Because they were soooo well off when you started that they'll be just peachy once the sux wears off. No. Big. Deal.

Champions of succinylcholine's "short duration" are scary airway people.

Ah, spoken by someone who uses sux how often? ;)

Sux has it's place, whether you realize it or not. If it didn't, it would disappear from anesthesia carts around the world, which it has not. It is still the RSI NMB drug of choice for many of us in anesthesia, myself included. One of the most intense areas of NMB drug research is to find a non-depolarizing drug that works as fast as, and wears off as fast as sux. Nobody has found it yet.
 
For elective/non-emergent surgery letting the sux wear off is a legitimate option. It is a crappy excuse in emergency airway management.
 
any value of placing two nasal airways

Any value of placing two nasal airways and bagging?
 
Any value of placing two nasal airways and bagging?
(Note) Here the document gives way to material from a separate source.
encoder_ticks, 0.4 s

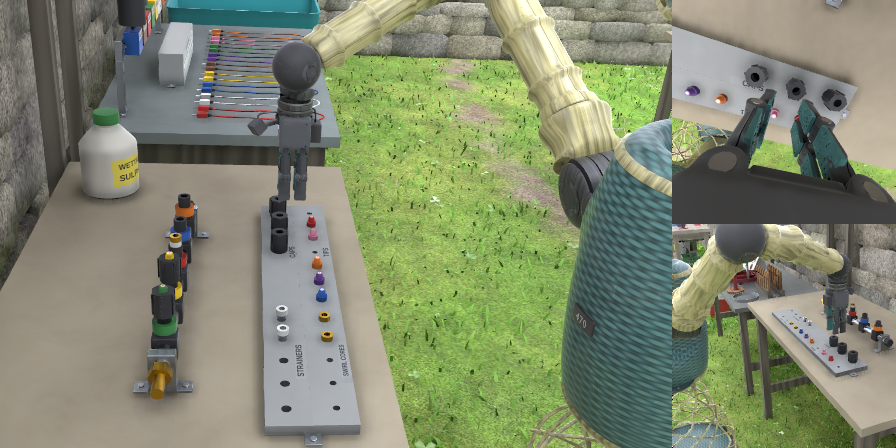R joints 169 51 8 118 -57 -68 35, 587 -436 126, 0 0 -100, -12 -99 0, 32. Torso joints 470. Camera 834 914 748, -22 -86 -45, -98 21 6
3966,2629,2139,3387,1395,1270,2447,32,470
The OP mentioned "copious amounts of puke" when bagged with an NPA.

I might have moved on down to a surgical airway...especially after reading how difficult the intubation was. But I wasn't there
 
Ah, spoken by someone who uses sux how often? ;)

Sux has it's place, whether you realize it or not. If it didn't, it would disappear from anesthesia carts around the world, which it has not. It is still the RSI NMB drug of choice for many of us in anesthesia, myself included. One of the most intense areas of NMB drug research is to find a non-depolarizing drug that works as fast as, and wears off as fast as sux. Nobody has found it yet.

I'll give you that EMS RSI is rare (might make 4/yr) compared to anesthesia. If mine were elective I'd be Ok with sux. The profile of roc is so much more attractive in the emergent airway.

My point is that if I'm Ok with my paralytic wearing off...I probably don't need to be paralyzing that patient.
 
If the pt is getting inflations down into the chest without an airway and you place a surgical airway and then resuscitate, won't it blow out the oro-nasopharynx instead of inflating the pt's lungs?